While there is no doubt that there are still issues with enrolments in STEM by different target groups, including girls and students from low SES backgrounds, regional areas and Aboriginal and Torres Strait Islander students, these are not new issues. However a focus on increased enrolments in STEM per se is not likely to change that. Other strategies that focus more on pedagogy, combining STEM and arts based approaches are more likely to have impact (and have been the basis for strategies in places such as Korea).

So what should we be doing?

It is important that capacity building in creativity and innovation be supported across the years of formal education (including early childhood, primary and secondary education) and tertiary study, including teacher education. This requires a shift beyond STEM and the ongoing focus on ‘basic skills’ in major educational drives, and to look at the cultivation of ideas and passions, calculated risk taking, how to work through failure, problem-finding and problem-solving and resolution of ideas into products and forms.

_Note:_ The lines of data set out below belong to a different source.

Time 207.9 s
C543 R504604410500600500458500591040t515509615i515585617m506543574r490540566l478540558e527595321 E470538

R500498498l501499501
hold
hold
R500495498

This requires an approach that recognizes that creativity and innovation can be cultivated across diverse learning and industry fields. If the current obsession with STEM is to continue, as I said previously, it should be converted to STEAM, with the Arts at its centre, at the very least, or perhaps ESTEAM to recognize the importance of Entrepreneurship as well.

Other key points

Here is my list of other key points and issues we need to tackle.

  • We need to see the arts, education and teacher education as being integral to a national innovation agenda
  • We should be specifically teaching teachers and children about innovation and creativity and to value the different knowledges and skills that can contribute to innovation
  • Include scope for more specialisations in primary education degrees, including in the arts and humanities
  • Recognise that there needs to be space for people to develop different interests, depth of knowledge and experience. Some of this can be supported through formal learning programs, but can also be supported through after school programs, partnerships and informal learning
  • Reduce the focus in educational agendas on NAPLAN and standardized test instruments and reports. We can’t mandate that everyone learns the same things in the same ways for 10 years of schooling and then expect them to do things ‘differently’. We need room for people to develop interests and expertise in diverse areas, so room for electives, special projects and enterprises.

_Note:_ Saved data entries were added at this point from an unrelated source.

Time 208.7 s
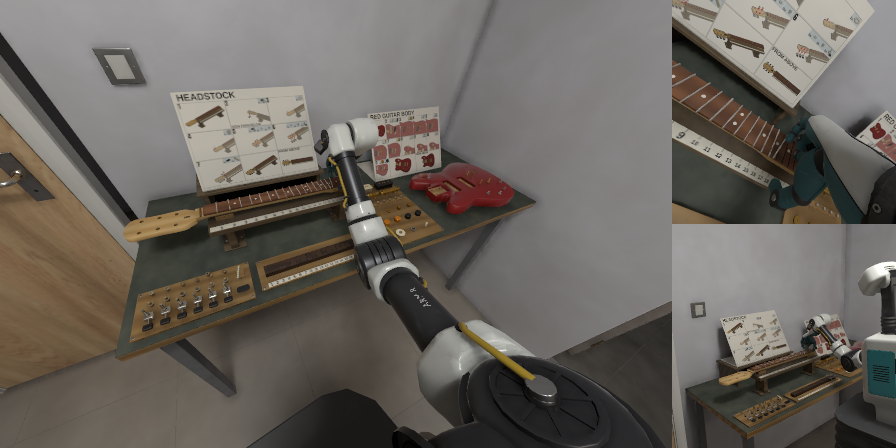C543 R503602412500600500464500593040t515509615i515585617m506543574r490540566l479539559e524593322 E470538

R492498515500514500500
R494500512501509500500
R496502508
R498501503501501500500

If our governments recognize the importance of creativity and innovation for our future national prosperity (as the current parliamentary inquiry would indicate), attention must be paid to learning that promotes problem-solving and inventiveness, social innovation and entrepreneurship, and multiple forms of communication and expression. To do this effectively Australia needs to give just as much attention to the Arts as it is currently to the teaching of and participation in STEM. These areas are all fundamental to cultivating innovation for the future of our economy and our world.

 

Susan Davis is Deputy Dean Research for the School of Education & the Arts at CQ University, Australia. Her research has focused on drama, arts-education, engagement and  digital technologies. She is one of the Co-Convenors of the Arts Education Research SIG of AARE and a Board member for Drama Australia and the Sunshine Coast Creative Alliance. Sue was previously a drama teacher and performing arts Head of Department and has created and managed many arts-based projects in collaboration with various education, arts industry and community groups. Susan was one of the convenors of a Creative Education Summit held at ACMI in 2016, with summit outcomes contributing to an Arts Education, Practice and Research group submission to the “The House of Representatives Standing Committee on Employment, Education and Training Inquiry into innovation and creativity: workforce for the new economy”. She was also invited to present further evidence at a roundtable for the inquiry.